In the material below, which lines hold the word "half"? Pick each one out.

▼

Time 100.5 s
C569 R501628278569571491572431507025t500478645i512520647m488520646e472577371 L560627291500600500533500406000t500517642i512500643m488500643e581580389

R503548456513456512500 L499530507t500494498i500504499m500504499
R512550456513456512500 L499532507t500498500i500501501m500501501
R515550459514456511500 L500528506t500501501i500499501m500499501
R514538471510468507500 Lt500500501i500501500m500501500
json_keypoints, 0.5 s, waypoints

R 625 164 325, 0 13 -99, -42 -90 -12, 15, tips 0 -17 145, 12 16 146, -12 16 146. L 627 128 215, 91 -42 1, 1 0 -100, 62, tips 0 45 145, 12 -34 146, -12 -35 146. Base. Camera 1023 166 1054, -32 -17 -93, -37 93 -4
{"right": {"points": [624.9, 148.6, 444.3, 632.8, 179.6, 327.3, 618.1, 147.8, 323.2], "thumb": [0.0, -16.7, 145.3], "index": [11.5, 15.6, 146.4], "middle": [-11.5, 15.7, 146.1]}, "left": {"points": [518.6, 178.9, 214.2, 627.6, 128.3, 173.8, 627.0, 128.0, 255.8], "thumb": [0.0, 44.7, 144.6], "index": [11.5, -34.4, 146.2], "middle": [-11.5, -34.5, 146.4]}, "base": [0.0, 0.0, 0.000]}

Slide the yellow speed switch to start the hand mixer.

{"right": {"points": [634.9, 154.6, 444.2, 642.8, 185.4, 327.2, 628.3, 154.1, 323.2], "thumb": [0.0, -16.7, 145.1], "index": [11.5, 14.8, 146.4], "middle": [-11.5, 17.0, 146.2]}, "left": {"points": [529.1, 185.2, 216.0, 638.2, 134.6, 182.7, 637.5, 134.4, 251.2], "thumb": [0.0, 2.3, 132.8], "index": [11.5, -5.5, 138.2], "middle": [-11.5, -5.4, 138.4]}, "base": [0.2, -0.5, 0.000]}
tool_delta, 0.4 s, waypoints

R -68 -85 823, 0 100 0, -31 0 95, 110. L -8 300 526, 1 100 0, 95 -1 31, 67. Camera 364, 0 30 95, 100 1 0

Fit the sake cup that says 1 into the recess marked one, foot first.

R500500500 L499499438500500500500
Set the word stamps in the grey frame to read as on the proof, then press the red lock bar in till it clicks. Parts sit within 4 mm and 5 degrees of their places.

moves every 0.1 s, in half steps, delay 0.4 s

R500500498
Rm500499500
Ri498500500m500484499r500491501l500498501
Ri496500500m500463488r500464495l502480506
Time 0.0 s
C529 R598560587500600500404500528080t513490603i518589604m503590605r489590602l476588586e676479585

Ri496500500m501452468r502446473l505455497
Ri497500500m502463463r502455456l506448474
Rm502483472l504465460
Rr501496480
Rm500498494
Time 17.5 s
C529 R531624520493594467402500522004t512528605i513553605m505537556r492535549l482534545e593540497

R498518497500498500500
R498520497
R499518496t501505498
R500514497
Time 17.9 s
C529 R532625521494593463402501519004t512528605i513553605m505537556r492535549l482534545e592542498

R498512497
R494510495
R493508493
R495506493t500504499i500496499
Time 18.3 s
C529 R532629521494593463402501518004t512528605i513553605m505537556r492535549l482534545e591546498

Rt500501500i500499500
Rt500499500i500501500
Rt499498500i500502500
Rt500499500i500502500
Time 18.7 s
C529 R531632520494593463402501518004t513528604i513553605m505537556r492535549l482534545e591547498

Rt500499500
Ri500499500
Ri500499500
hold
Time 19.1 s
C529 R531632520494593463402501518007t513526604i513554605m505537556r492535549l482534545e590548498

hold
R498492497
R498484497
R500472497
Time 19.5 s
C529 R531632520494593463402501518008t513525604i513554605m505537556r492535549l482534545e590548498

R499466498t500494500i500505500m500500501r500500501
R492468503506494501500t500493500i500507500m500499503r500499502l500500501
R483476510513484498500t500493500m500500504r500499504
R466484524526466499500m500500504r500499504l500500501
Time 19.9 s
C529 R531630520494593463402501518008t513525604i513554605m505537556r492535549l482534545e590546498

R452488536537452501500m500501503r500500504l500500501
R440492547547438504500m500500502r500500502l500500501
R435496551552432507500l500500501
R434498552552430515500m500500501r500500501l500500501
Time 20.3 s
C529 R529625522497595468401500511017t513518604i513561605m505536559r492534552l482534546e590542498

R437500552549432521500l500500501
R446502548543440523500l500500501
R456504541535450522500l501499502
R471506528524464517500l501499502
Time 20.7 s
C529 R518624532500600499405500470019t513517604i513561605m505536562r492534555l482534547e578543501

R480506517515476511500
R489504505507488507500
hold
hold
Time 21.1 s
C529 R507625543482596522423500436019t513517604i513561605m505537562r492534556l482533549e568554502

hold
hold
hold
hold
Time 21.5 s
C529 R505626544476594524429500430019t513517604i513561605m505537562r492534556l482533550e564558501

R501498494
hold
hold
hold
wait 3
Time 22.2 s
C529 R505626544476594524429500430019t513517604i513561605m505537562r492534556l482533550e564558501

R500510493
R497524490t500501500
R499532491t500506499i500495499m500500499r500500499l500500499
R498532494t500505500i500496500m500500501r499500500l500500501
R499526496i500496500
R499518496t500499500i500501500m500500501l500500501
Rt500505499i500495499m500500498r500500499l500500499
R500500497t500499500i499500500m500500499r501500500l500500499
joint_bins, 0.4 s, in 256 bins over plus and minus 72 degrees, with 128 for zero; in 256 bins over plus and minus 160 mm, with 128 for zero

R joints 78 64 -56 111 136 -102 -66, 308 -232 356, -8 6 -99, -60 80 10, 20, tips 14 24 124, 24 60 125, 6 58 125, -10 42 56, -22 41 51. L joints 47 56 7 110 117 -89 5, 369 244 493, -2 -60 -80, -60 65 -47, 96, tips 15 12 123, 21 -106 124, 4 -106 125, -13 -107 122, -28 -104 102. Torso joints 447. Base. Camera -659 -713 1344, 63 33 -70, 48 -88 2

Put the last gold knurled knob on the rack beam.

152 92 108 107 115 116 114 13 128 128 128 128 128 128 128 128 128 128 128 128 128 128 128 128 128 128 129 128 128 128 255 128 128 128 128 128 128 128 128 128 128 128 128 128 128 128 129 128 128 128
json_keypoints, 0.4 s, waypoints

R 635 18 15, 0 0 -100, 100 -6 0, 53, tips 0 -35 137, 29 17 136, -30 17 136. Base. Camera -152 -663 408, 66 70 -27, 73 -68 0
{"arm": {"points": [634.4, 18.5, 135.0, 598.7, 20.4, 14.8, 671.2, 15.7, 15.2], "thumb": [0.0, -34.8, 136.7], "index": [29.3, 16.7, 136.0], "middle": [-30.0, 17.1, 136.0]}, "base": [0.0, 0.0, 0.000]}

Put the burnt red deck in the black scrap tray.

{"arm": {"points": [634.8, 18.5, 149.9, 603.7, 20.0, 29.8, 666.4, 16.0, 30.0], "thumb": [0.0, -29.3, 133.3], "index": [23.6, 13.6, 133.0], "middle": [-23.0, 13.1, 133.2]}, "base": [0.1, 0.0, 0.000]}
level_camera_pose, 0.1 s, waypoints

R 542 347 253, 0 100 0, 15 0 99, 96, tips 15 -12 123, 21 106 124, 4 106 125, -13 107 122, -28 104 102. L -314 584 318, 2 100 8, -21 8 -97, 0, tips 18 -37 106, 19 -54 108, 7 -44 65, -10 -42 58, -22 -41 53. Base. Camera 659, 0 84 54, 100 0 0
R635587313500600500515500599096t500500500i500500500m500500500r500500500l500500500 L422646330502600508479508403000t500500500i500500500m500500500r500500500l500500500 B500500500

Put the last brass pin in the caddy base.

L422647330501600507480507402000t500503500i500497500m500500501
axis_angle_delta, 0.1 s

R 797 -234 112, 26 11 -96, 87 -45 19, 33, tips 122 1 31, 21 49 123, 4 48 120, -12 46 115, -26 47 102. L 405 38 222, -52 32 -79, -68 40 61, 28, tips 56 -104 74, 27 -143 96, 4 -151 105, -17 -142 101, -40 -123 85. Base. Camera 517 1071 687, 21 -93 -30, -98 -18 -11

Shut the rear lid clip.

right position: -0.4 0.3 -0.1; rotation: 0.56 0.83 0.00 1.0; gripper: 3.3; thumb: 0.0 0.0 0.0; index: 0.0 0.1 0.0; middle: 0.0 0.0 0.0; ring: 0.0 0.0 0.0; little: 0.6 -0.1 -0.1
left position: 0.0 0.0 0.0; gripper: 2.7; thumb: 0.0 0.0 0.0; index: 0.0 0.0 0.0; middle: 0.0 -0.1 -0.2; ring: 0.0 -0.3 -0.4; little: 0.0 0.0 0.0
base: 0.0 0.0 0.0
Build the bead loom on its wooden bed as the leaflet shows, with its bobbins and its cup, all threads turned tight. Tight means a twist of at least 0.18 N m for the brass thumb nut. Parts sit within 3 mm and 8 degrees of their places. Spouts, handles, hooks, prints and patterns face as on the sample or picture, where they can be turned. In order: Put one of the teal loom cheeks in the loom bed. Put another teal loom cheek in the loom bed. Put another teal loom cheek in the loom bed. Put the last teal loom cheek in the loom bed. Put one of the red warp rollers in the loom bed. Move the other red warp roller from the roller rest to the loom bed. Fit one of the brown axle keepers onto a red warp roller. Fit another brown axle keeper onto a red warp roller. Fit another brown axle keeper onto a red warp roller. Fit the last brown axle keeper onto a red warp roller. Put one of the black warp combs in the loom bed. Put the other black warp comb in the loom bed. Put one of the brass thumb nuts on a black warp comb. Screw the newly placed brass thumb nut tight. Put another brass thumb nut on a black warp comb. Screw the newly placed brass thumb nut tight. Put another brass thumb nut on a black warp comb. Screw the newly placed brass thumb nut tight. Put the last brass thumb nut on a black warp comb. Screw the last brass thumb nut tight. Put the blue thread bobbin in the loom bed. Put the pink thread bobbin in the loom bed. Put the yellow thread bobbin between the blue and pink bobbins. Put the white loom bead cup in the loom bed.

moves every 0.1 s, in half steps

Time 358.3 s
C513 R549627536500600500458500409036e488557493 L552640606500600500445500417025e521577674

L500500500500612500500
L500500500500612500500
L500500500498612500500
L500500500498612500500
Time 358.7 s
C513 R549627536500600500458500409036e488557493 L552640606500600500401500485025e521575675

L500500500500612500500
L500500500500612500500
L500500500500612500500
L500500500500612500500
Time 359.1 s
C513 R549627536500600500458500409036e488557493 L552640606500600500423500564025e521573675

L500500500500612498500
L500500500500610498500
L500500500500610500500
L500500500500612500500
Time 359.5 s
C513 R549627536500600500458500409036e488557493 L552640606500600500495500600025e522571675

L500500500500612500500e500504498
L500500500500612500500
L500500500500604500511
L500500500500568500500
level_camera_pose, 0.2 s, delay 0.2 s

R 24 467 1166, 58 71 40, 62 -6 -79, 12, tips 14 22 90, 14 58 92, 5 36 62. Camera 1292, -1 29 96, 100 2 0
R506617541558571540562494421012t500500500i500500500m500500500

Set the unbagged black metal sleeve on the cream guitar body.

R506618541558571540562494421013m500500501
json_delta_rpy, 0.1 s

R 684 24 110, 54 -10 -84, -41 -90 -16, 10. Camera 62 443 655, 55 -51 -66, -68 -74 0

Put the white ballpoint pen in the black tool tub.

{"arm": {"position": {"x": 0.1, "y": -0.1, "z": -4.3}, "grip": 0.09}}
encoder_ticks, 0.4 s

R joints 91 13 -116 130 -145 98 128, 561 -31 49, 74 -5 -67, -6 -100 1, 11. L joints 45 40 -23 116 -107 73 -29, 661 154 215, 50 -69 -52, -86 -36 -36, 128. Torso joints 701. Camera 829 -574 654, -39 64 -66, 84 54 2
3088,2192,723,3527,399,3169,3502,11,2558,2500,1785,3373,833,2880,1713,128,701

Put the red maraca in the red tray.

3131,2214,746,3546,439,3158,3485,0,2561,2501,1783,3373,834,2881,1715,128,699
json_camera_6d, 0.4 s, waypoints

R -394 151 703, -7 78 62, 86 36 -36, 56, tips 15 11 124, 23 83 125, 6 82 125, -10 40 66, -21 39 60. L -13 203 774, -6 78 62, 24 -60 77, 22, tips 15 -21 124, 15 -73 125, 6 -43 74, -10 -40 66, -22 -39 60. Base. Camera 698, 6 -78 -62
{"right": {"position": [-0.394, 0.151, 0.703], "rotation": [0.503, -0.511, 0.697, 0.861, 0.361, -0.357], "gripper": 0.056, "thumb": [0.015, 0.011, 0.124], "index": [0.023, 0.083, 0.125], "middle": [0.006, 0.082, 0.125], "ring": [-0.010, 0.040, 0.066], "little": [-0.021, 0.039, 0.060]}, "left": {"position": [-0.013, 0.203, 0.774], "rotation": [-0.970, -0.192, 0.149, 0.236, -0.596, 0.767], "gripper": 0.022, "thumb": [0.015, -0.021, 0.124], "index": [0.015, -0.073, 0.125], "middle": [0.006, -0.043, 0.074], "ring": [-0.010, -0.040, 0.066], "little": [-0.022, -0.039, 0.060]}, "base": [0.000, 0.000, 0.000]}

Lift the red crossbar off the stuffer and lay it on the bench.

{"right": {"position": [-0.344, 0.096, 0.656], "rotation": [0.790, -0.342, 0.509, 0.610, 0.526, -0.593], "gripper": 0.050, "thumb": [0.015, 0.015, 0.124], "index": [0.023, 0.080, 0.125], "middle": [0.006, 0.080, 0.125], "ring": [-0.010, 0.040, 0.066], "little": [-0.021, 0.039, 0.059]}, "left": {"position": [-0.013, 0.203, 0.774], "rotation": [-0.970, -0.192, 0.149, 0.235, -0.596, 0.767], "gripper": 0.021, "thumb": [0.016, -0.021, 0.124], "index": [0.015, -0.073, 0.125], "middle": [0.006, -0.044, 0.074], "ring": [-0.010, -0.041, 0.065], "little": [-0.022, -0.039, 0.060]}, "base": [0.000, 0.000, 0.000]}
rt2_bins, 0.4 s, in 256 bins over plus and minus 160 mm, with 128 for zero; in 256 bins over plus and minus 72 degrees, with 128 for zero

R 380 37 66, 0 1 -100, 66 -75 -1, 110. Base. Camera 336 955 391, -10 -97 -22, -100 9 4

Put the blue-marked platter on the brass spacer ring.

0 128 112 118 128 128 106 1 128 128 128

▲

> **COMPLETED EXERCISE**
moves every 0.1 s, in half steps, delay 0.4 s
moves every 0.1 s, in half steps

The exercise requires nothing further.